Assuming the Risk of Dangerous Machines - KOTA Territory News

Assuming the Risk of Dangerous Machines



Gary Jensen
Beardsley, Jensen and Von Wald

                What if you are injured using a product you know is dangerous – are you barred from recovering damages based on your assumption of the risk? 

                Maybe – maybe not. 

                Sometimes, dangers are "open and obvious."  Open and obvious dangers are conditions that create a risk of harm that is visible, well known or discernible by casual inspection.  A manufacturer ordinarily has no duty to warn of open and obvious dangers, and a product is usually not defective and unreasonably dangerous because of such dangers.
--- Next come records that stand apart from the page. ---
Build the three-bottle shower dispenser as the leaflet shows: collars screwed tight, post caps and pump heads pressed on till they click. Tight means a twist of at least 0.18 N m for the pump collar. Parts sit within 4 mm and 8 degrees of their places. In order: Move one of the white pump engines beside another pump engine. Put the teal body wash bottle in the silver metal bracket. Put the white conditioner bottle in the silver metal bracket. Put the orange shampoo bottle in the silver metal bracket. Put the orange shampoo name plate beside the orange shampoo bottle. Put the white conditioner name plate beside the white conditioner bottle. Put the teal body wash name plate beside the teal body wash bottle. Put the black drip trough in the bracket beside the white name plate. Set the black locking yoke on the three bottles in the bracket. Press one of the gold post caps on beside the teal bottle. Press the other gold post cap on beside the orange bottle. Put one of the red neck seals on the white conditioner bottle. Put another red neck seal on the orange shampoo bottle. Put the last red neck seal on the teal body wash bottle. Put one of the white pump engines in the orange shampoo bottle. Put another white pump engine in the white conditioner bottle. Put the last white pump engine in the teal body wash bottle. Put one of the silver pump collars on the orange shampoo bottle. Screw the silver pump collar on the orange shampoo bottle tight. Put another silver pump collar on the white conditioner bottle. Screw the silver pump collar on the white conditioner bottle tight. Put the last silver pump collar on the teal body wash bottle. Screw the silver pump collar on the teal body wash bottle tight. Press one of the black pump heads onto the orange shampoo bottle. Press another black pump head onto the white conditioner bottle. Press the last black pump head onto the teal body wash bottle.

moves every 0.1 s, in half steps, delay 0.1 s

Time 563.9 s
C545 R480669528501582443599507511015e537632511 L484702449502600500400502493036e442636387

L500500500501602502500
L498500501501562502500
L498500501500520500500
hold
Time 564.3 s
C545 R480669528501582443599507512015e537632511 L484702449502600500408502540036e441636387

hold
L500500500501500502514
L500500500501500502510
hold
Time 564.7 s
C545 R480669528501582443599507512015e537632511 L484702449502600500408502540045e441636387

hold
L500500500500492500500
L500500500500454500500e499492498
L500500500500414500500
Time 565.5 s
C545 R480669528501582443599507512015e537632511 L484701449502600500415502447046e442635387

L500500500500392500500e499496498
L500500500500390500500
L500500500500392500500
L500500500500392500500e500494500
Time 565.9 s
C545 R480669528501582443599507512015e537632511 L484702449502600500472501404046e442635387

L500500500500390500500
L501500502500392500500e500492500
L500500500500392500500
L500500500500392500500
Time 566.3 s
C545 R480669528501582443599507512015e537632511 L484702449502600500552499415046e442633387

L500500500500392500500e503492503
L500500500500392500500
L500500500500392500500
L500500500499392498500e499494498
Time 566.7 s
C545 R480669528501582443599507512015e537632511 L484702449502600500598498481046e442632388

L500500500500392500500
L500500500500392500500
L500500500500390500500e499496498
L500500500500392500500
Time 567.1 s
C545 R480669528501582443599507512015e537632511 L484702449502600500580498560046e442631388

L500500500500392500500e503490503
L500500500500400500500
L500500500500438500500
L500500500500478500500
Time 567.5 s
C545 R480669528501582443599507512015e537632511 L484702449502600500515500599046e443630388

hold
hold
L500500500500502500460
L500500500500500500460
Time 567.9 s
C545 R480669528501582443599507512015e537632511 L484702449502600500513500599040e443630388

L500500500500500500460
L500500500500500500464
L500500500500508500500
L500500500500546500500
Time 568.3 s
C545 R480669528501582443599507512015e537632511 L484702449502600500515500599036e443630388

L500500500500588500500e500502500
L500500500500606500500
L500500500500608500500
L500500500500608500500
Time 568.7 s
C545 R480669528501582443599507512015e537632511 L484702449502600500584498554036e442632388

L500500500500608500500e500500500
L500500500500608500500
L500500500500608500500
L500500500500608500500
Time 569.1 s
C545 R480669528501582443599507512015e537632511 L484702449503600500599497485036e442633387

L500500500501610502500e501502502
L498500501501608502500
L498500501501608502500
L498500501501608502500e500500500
                For example, manufacturers are not required to warn of the open and obvious dangers associated with lawnmowers, power tools, motorcycles, and all terrain vehicles.  You will likely be deemed to have assumed the risk of injury if you're injured as a result of the open and obvious danger – such as sticking your hand into the lawnmower blades.         

                What if the dangers are not open and obvious?  What if the lawnmower blades fracture and explode during normal operation, the power tool turns itself on when bumped a certain way, the accelerator sticks on the motorcycle, or the all terrain vehicle tips over on a slight slope?

                Last week, our Supreme Court reaffirmed the principle that an injured party must have knowledge of the specific defect and risk posed by the product for assumption of the risk to apply.  Knowledge of the generally dangerous nature of the product is not sufficient.  Wangsness v. Builder Cashway, Inc., 2010 SD 14.

                So, to have assumed the risk, the user must have known and accepted the specific risk of the lawnmower blades exploding, the power tool turning itself on, the accelerator sticking on the motorcycle, and the all terrain vehicle tipping on a slight slope.  Knowing only of the general dangerous nature of the product is insufficient.   

                Most of the time, a jury will decide if the user assumed the risk based upon all of the facts and circumstances.



E-mail Gary is intended as general information on legal issues affecting us all.  This information should not be relied upon in any particular case and should never be used in lieu of consulting with an attorney.